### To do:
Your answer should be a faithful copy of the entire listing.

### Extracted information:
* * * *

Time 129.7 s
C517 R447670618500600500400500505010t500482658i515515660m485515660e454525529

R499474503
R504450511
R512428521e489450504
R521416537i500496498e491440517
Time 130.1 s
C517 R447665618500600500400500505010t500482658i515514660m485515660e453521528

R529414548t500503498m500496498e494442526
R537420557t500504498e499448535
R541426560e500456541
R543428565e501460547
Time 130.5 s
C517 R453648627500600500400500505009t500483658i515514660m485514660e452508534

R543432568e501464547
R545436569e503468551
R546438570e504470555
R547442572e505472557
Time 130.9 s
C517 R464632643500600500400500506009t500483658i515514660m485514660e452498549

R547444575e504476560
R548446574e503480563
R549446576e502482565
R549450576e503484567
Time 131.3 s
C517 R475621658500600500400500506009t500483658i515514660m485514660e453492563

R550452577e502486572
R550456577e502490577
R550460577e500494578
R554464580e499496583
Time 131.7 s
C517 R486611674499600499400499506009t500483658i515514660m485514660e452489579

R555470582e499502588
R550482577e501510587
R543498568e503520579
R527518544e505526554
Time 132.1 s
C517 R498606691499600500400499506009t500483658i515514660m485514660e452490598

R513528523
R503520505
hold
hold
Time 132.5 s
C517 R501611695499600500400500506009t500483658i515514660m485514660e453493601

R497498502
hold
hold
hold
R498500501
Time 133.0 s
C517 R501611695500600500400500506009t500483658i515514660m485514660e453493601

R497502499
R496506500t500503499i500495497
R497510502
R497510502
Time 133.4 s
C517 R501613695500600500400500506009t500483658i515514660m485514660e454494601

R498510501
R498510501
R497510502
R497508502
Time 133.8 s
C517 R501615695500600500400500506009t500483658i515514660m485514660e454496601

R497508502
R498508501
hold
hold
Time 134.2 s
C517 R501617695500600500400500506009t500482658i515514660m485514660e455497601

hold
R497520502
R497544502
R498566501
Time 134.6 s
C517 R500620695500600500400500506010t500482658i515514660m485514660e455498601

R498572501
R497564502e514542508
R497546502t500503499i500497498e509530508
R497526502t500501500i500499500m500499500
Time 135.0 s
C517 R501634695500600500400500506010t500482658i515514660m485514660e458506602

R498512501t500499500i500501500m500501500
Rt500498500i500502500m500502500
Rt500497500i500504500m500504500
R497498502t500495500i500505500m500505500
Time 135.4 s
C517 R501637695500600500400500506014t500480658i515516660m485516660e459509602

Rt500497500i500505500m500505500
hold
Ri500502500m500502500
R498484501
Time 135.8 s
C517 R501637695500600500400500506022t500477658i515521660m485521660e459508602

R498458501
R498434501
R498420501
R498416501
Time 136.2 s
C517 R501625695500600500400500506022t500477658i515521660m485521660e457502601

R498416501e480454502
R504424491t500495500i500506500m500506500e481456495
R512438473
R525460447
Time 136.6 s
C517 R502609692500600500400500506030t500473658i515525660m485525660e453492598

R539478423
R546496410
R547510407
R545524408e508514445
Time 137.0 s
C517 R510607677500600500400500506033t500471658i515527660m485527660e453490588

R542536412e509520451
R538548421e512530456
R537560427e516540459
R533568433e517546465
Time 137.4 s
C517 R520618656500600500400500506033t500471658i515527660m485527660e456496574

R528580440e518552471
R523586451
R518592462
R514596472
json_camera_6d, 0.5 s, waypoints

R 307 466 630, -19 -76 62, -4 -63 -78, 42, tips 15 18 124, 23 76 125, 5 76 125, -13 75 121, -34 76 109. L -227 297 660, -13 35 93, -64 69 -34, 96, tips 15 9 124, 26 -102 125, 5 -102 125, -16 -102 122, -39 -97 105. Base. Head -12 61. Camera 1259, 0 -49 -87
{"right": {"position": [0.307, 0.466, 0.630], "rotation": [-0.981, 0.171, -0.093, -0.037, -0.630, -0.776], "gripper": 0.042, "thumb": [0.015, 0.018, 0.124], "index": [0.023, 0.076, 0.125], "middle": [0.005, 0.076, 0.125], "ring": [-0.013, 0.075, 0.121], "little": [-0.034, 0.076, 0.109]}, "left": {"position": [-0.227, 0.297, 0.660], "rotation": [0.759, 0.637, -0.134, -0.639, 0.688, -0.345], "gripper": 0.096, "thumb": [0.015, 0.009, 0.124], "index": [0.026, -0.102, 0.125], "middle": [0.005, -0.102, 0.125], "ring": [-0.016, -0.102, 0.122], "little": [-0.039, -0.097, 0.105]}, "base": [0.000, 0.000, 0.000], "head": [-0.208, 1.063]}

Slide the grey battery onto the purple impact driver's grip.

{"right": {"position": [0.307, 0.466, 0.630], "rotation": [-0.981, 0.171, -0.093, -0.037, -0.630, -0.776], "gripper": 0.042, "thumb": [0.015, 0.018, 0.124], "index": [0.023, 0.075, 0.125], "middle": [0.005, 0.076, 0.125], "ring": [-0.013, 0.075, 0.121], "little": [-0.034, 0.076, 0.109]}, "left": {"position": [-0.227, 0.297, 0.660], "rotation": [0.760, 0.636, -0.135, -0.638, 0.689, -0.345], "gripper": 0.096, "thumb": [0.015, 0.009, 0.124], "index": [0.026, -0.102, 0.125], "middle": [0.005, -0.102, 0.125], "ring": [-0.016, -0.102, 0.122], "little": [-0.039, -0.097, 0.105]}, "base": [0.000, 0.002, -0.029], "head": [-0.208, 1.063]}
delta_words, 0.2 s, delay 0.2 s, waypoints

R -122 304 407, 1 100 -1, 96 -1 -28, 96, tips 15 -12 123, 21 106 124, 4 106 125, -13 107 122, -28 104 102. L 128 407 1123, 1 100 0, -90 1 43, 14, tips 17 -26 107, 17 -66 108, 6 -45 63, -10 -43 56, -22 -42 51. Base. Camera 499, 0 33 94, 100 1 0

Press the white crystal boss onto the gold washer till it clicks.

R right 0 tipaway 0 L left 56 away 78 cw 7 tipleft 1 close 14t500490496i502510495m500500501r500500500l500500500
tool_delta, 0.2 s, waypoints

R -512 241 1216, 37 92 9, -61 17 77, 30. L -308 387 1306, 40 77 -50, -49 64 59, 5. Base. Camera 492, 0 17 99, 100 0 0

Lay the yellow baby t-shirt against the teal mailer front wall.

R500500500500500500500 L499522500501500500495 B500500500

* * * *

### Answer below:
Time 129.7 s
C517 R447670618500600500400500505010t500482658i515515660m485515660e454525529

R499474503
R504450511
R512428521e489450504
R521416537i500496498e491440517
Time 130.1 s
C517 R447665618500600500400500505010t500482658i515514660m485515660e453521528

R529414548t500503498m500496498e494442526
R537420557t500504498e499448535
R541426560e500456541
R543428565e501460547
Time 130.5 s
C517 R453648627500600500400500505009t500483658i515514660m485514660e452508534

R543432568e501464547
R545436569e503468551
R546438570e504470555
R547442572e505472557
Time 130.9 s
C517 R464632643500600500400500506009t500483658i515514660m485514660e452498549

R547444575e504476560
R548446574e503480563
R549446576e502482565
R549450576e503484567
Time 131.3 s
C517 R475621658500600500400500506009t500483658i515514660m485514660e453492563

R550452577e502486572
R550456577e502490577
R550460577e500494578
R554464580e499496583
Time 131.7 s
C517 R486611674499600499400499506009t500483658i515514660m485514660e452489579

R555470582e499502588
R550482577e501510587
R543498568e503520579
R527518544e505526554
Time 132.1 s
C517 R498606691499600500400499506009t500483658i515514660m485514660e452490598

R513528523
R503520505
hold
hold
Time 132.5 s
C517 R501611695499600500400500506009t500483658i515514660m485514660e453493601

R497498502
hold
hold
hold
R498500501
Time 133.0 s
C517 R501611695500600500400500506009t500483658i515514660m485514660e453493601

R497502499
R496506500t500503499i500495497
R497510502
R497510502
Time 133.4 s
C517 R501613695500600500400500506009t500483658i515514660m485514660e454494601

R498510501
R498510501
R497510502
R497508502
Time 133.8 s
C517 R501615695500600500400500506009t500483658i515514660m485514660e454496601

R497508502
R498508501
hold
hold
Time 134.2 s
C517 R501617695500600500400500506009t500482658i515514660m485514660e455497601

hold
R497520502
R497544502
R498566501
Time 134.6 s
C517 R500620695500600500400500506010t500482658i515514660m485514660e455498601

R498572501
R497564502e514542508
R497546502t500503499i500497498e509530508
R497526502t500501500i500499500m500499500
Time 135.0 s
C517 R501634695500600500400500506010t500482658i515514660m485514660e458506602

R498512501t500499500i500501500m500501500
Rt500498500i500502500m500502500
Rt500497500i500504500m500504500
R497498502t500495500i500505500m500505500
Time 135.4 s
C517 R501637695500600500400500506014t500480658i515516660m485516660e459509602

Rt500497500i500505500m500505500
hold
Ri500502500m500502500
R498484501
Time 135.8 s
C517 R501637695500600500400500506022t500477658i515521660m485521660e459508602

R498458501
R498434501
R498420501
R498416501
Time 136.2 s
C517 R501625695500600500400500506022t500477658i515521660m485521660e457502601

R498416501e480454502
R504424491t500495500i500506500m500506500e481456495
R512438473
R525460447
Time 136.6 s
C517 R502609692500600500400500506030t500473658i515525660m485525660e453492598

R539478423
R546496410
R547510407
R545524408e508514445
Time 137.0 s
C517 R510607677500600500400500506033t500471658i515527660m485527660e453490588

R542536412e509520451
R538548421e512530456
R537560427e516540459
R533568433e517546465
Time 137.4 s
C517 R520618656500600500400500506033t500471658i515527660m485527660e456496574

R528580440e518552471
R523586451
R518592462
R514596472
json_camera_6d, 0.5 s, waypoints

R 307 466 630, -19 -76 62, -4 -63 -78, 42, tips 15 18 124, 23 76 125, 5 76 125, -13 75 121, -34 76 109. L -227 297 660, -13 35 93, -64 69 -34, 96, tips 15 9 124, 26 -102 125, 5 -102 125, -16 -102 122, -39 -97 105. Base. Head -12 61. Camera 1259, 0 -49 -87
{"right": {"position": [0.307, 0.466, 0.630], "rotation": [-0.981, 0.171, -0.093, -0.037, -0.630, -0.776], "gripper": 0.042, "thumb": [0.015, 0.018, 0.124], "index": [0.023, 0.076, 0.125], "middle": [0.005, 0.076, 0.125], "ring": [-0.013, 0.075, 0.121], "little": [-0.034, 0.076, 0.109]}, "left": {"position": [-0.227, 0.297, 0.660], "rotation": [0.759, 0.637, -0.134, -0.639, 0.688, -0.345], "gripper": 0.096, "thumb": [0.015, 0.009, 0.124], "index": [0.026, -0.102, 0.125], "middle": [0.005, -0.102, 0.125], "ring": [-0.016, -0.102, 0.122], "little": [-0.039, -0.097, 0.105]}, "base": [0.000, 0.000, 0.000], "head": [-0.208, 1.063]}

Slide the grey battery onto the purple impact driver's grip.

{"right": {"position": [0.307, 0.466, 0.630], "rotation": [-0.981, 0.171, -0.093, -0.037, -0.630, -0.776], "gripper": 0.042, "thumb": [0.015, 0.018, 0.124], "index": [0.023, 0.075, 0.125], "middle": [0.005, 0.076, 0.125], "ring": [-0.013, 0.075, 0.121], "little": [-0.034, 0.076, 0.109]}, "left": {"position": [-0.227, 0.297, 0.660], "rotation": [0.760, 0.636, -0.135, -0.638, 0.689, -0.345], "gripper": 0.096, "thumb": [0.015, 0.009, 0.124], "index": [0.026, -0.102, 0.125], "middle": [0.005, -0.102, 0.125], "ring": [-0.016, -0.102, 0.122], "little": [-0.039, -0.097, 0.105]}, "base": [0.000, 0.002, -0.029], "head": [-0.208, 1.063]}
delta_words, 0.2 s, delay 0.2 s, waypoints

R -122 304 407, 1 100 -1, 96 -1 -28, 96, tips 15 -12 123, 21 106 124, 4 106 125, -13 107 122, -28 104 102. L 128 407 1123, 1 100 0, -90 1 43, 14, tips 17 -26 107, 17 -66 108, 6 -45 63, -10 -43 56, -22 -42 51. Base. Camera 499, 0 33 94, 100 1 0

Press the white crystal boss onto the gold washer till it clicks.

R right 0 tipaway 0 L left 56 away 78 cw 7 tipleft 1 close 14t500490496i502510495m500500501r500500500l500500500
tool_delta, 0.2 s, waypoints

R -512 241 1216, 37 92 9, -61 17 77, 30. L -308 387 1306, 40 77 -50, -49 64 59, 5. Base. Camera 492, 0 17 99, 100 0 0

Lay the yellow baby t-shirt against the teal mailer front wall.

R500500500500500500500 L499522500501500500495 B500500500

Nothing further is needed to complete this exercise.